Short jokes
What’s the difference between jelly and jam?
You can’t “jelly” it in her ass.
Difference between Texas and Flint, Michigan?
Nothing, no one cares how much lead is in those kids.
Do you like soccer? My favorite player is Ronaldo, but we can still get Messi.
Do you think John F. Kennedy went for a ride in Dallas just to clear his head because his wife said he was close-minded?
Don't listen to people when they say you have a dad bod. You don't.
You have a father figure.
A pedophile and a priest run a race.
You can’t beat yourself in a race!
Why do rappers make terrible pirates?
Because they’re always DROPPING HOOKS!
How many emo kids does it take to change a lightbulb?
None, they just like hanging in the dark.
What’s a rapper’s favorite type of SHOE?
Ad-lib-idas.
Why did the rapper start a gardening business?
He had mad ROOTS in the game.
Why did the rapper bring a ladder to the studio?
Because he wanted to drop higher bars!
Why is hand holding a couple thing? Because they touch each other's genitals anyway.
My girlfriend told me her lips were dry, and she had the audacity to get mad at me for telling her to walk.

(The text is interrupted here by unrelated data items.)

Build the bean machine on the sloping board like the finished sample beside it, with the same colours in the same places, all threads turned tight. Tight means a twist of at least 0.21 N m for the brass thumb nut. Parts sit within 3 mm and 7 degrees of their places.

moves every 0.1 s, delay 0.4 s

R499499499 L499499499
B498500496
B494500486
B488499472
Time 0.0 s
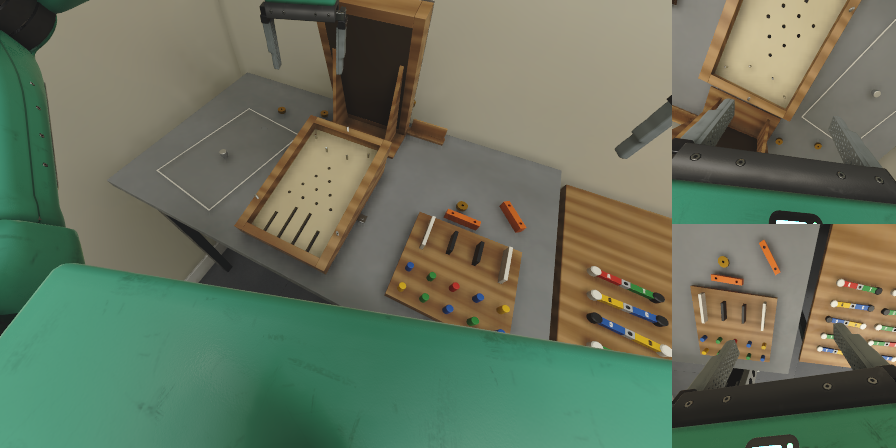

Did Walmart take the Juneteenth ice cream off the shelf?
It was only 3/5 full.
You’ve got something on your face. Wait, no, it’s just missing something. My dick.
What does the word circumcise mean?
Cut off a boy's or a man's dick, or cut off a girl's or a woman's foreskin.
How did Pinocchio find out he was made of wood?
His hand caught on fire.
What do orgasms and impulses have in common?
I don’t care if they have either of them.
They say I have a silver tongue, I'll let you make it white.
We aren't ghosts, but I'll take you under the sheets.